Oscar le regarda comme si la réponse pendait sous son nez. ‘T’as vu cette baraque ? Ils étaient pleins aux as, d’accord, et la maison devait être bien décorée, mais tu la trouves pas… je sais pas, sans âme ?’
‘Sans âme…’ répéta Jules, l’esprit ailleurs. Il repensa à ce qu’il s’était dit devant la photographie du couple Schulze, ‘dénués de vie et d’âme’. Il regarda autour de lui et vit ce qu’il n’était pas capable d’observer auparavant. A quel point même la maison paraissait morte, pas parce qu’elle était abandonnée, mais parce qu’elle avait été vide même lorsqu’elle était habitée. Jules sortit de sa rêverie et décida de révéler, ‘En parlant d’argent, les Schulze étaient à sec.’
Ses paroles eurent l’effet d’une bombe, Oscar et Bastien levèrent tous deux la tête avec la même expression sur le visage. Surprise, avec un soupçon d’incompréhension.
‘J’ai trouvé une lettre, planquée dans le bureau de Schulze,’ poursuivit Jules, ‘disant que la société que Gaspard avait hérité de son père a fait faillite, et que s’il ne change pas radicalement ses habitudes, lui et sa femme se retrouveront sur la paille. Elle date de deux mois avant leur disparition.’
‘Tu l’as sur toi ?’ demanda Bastien. Apparemment tous ses scrupules semblaient fondre sous la curiosité.
‘Non, je l’ai laissée en haut.’
‘Pourquoi ?’ 
‘J’en sais rien Bastien, qu’est-ce que tu veux que je te dise, je l’ai laissée là-haut c’est tout.’ Le silence régna brusquement dans la pièce.
‘Bon ben je suppose que ce mystère est levé,’ conclut Bastien.
‘Quoi ?’
‘L’argent ! Visiblement Gaspard continuait de le jeter par les fenêtres, et je suppose que c’était bien plus simple de penser qu’il avait disparu avec sa fortune que le fait qu’il était complètement fauché.’

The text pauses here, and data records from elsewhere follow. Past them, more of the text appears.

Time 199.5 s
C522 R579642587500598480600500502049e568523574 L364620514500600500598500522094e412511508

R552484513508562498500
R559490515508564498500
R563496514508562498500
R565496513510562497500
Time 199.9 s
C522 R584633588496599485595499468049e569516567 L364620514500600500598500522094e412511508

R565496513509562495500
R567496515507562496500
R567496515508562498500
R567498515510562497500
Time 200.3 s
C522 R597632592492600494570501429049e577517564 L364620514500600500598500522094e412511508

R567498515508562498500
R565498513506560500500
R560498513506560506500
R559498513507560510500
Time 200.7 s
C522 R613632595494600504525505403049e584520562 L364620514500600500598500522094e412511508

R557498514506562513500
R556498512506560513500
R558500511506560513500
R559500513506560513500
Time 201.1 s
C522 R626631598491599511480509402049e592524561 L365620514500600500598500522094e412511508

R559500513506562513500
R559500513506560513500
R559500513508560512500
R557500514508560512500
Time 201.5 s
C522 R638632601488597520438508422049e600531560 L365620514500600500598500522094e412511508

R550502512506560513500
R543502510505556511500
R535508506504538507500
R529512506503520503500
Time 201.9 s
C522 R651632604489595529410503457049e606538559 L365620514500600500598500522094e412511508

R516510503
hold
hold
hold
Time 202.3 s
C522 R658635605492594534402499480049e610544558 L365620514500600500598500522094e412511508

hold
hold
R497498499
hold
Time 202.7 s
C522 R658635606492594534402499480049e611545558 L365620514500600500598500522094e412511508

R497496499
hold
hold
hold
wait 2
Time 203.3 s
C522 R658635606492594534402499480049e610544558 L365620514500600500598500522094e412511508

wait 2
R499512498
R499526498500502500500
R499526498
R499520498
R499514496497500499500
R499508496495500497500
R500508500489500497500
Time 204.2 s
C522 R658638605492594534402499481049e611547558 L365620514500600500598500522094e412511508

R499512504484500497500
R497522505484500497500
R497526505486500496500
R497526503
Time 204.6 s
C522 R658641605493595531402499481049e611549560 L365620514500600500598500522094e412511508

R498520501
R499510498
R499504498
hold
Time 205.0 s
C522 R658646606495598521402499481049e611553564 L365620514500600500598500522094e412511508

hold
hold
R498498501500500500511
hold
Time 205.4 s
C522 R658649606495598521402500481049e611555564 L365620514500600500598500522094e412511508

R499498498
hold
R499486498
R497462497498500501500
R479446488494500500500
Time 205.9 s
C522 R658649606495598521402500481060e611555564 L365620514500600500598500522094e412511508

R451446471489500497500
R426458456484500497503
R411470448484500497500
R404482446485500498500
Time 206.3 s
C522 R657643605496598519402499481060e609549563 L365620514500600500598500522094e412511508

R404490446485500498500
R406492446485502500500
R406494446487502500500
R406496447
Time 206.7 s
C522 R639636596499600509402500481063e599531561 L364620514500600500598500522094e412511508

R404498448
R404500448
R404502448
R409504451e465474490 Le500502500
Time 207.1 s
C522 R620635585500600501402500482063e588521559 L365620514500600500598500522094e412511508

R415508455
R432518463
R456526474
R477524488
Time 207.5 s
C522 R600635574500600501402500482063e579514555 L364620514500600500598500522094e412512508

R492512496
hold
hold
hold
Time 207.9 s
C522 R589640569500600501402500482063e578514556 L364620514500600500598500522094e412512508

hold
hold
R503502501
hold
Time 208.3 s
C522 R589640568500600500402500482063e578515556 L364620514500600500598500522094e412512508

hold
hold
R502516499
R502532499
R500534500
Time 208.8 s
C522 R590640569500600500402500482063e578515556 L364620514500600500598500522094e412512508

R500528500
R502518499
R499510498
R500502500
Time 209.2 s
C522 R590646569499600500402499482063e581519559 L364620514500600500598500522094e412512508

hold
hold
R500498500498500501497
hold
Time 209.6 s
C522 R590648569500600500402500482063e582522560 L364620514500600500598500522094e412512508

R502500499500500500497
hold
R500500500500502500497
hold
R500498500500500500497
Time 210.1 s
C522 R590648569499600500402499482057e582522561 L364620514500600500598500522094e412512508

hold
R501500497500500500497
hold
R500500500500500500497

‘Ah euh, oui, je suppose que tu as raison… J’avais pas pensé à ça.’
‘Je sais pas à quoi tu pouvais penser d’autre qu’une rondelette somme d’argent dissimulée quelque part entre ces murs, Jules, sérieusement.’
Le plus inquiétant était que Jules l’ignorait également.
‘Bon, qui veut faire une crapette ?’ s’écria Oscar. Jules scruta la Lune apparaître au loin tandis que la nuit tombait sur les rires.